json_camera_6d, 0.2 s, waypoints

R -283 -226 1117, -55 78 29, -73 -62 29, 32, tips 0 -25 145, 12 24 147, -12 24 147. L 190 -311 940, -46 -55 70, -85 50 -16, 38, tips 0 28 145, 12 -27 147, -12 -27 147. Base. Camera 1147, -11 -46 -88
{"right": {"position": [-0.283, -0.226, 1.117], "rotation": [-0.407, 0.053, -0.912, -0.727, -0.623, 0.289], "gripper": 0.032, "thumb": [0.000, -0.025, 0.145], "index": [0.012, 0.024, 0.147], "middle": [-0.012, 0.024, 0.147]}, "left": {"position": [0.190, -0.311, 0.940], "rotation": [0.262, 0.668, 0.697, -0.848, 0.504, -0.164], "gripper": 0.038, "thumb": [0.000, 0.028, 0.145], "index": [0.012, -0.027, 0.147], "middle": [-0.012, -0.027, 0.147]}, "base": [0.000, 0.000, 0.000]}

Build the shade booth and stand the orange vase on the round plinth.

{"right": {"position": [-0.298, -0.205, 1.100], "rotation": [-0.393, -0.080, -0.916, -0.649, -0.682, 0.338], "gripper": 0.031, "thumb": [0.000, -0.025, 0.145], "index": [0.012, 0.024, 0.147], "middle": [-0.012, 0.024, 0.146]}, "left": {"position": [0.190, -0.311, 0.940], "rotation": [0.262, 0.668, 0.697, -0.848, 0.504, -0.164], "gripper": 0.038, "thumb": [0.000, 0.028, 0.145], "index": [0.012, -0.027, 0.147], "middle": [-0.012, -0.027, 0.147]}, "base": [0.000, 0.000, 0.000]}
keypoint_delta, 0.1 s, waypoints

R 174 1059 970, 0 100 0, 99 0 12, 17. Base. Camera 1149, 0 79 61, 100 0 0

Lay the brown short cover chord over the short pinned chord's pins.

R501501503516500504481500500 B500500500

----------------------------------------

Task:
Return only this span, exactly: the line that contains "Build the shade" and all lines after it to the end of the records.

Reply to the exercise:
Build the shade booth and stand the orange vase on the round plinth.

{"right": {"position": [-0.298, -0.205, 1.100], "rotation": [-0.393, -0.080, -0.916, -0.649, -0.682, 0.338], "gripper": 0.031, "thumb": [0.000, -0.025, 0.145], "index": [0.012, 0.024, 0.147], "middle": [-0.012, 0.024, 0.146]}, "left": {"position": [0.190, -0.311, 0.940], "rotation": [0.262, 0.668, 0.697, -0.848, 0.504, -0.164], "gripper": 0.038, "thumb": [0.000, 0.028, 0.145], "index": [0.012, -0.027, 0.147], "middle": [-0.012, -0.027, 0.147]}, "base": [0.000, 0.000, 0.000]}
keypoint_delta, 0.1 s, waypoints

R 174 1059 970, 0 100 0, 99 0 12, 17. Base. Camera 1149, 0 79 61, 100 0 0

Lay the brown short cover chord over the short pinned chord's pins.

R501501503516500504481500500 B500500500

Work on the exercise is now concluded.